Risk Management — the motive behind judicial corruption: both bribery and extortion wrapped into one.

Wikipedia defines risk management in the following way,

Risk management is the identification, evaluation, and prioritization of risks (defined in ISO 31000 as the effect of uncertainty on objectives) followed by coordinated and economical application of resources to minimize, monitor, and control the probability or impact of unfortunate events[1] or to maximize the realization of opportunities. Risk management’s objective is to assure uncertainty does not deflect the endeavor from the business goals.[2]

What goes hand-in-hand with risk management is insurance coverage. Wikipedia defines the purpose of insurance as,

a means of protection from financial loss. It is a form of risk management primarily used to hedge against the risk of a contingent, uncertain loss.

Risk management and insurance coverage are the motives behind judicial corruption. Look at it in these simple terms, a homeowner would be liable to another if the other person was bitten by the homeowner’s dog, or fell on a slippery step, or tripped on a misplaced tool, or injured by the owners car or other vehicle. Such “injury” would be covered by the homeowners insurance company. Afterwords, the insurance company may either raise the homeowners premiums or cancel their policy entirely based upon the “risk” of a future claim.

Governments are no different. They are “at risk” for damages arising from their negligent conduct just as a homeowner. And any ‘adverse judgement’ against government will have the same consequence on their insurance coverage – either their premiums will increase or their coverage will be cancelled. But governments have ONE layer of protection that homeowners don’t … governments have their judges! Judges manipulate our judicial system so both insurance companies and governments don’t pay for their negligence or misconduct. In other words, judges “fix cases – i.e., a cover-up” in order to obtain outcomes that benefit insurance companies. It is also why judges claim “immunity” for their judicial decisions — it is one cover-up to hide another cover-up. Said another way, it is ‘institutionalized corruption’ devised by judges, implemented by judges, and protected by judges in order to manage risk.

Here are two judicial opinions (out of many) that serve as clear examples showing the modus operandi judges use to protect insurance companies, which in turn helps governments keep their insurance coverage — the ultimate scheme in RISK MANAGEMENT.
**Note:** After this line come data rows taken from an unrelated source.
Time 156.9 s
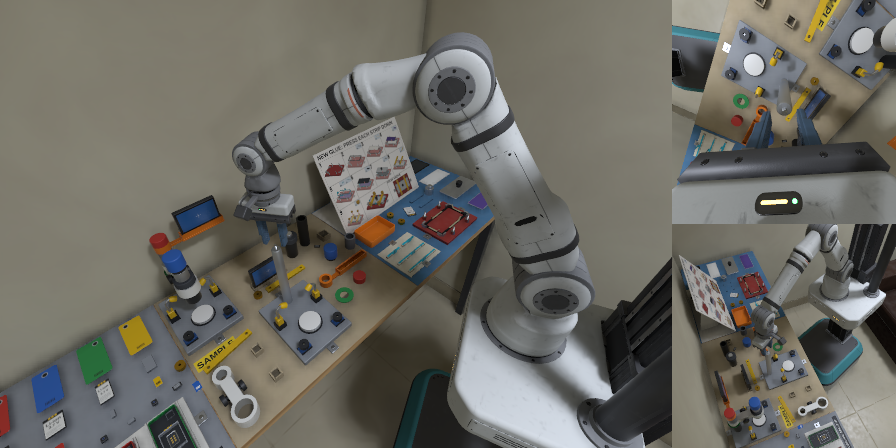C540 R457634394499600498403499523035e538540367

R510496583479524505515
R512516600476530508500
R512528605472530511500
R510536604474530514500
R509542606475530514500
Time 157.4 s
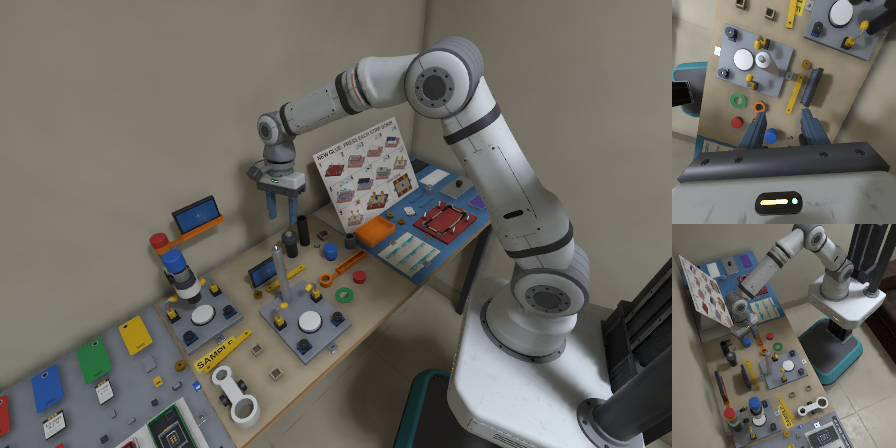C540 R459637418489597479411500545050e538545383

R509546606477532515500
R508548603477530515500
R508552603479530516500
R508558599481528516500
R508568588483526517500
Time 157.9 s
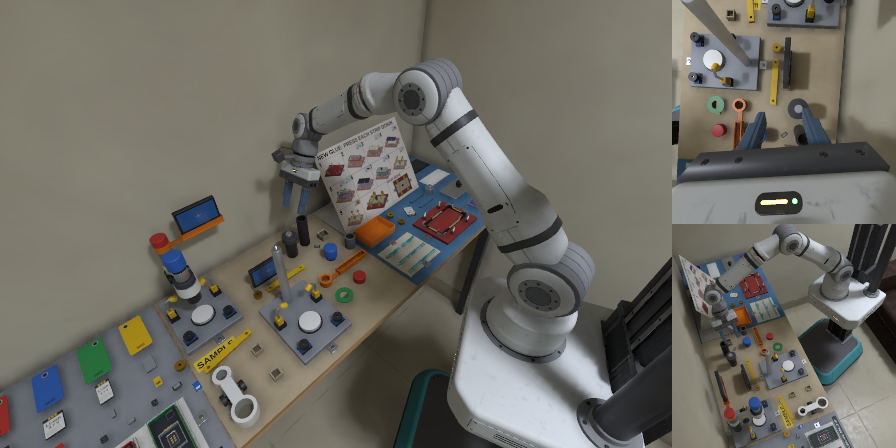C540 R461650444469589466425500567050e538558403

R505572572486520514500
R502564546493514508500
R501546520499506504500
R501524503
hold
US District Court Judge, Tacoma, WA, Benjamin Settle overturned a jury verdict awarding Clyde Spence $9M because a police officer fabricated evidence to convict him (see Spence v Krouse). So too, a jury verdict was reversed against a police officer by the 11th circuit judge claiming,

“A man awarded $472,000 by a jury for his wrongful arrest, only to see the verdict tossed and a new jury award nothing, came up dry again after a federal appeals panel upheld a lower court order granting the second trial. The ruling lets stand a verdict absolving an Atlanta police officer of damages for the 16 days plaintiff Dan Benton spent in jail after being arrested on child molestation charges that were later dropped. “

The reason for these judges to overturn a jury verdict is to SAVE insurance company profits and SAVE the ability the government has to obtain insurance coverage. There is no other reason for a judge to overturn a jury’s determination that awards the victim his or her damages suffered at the hands of government misconduct. It is this simple … judges are the front men in this insurance fraud scheme for the benefit of themselves, the government that pays their salary, and the insurance companies that insure them all.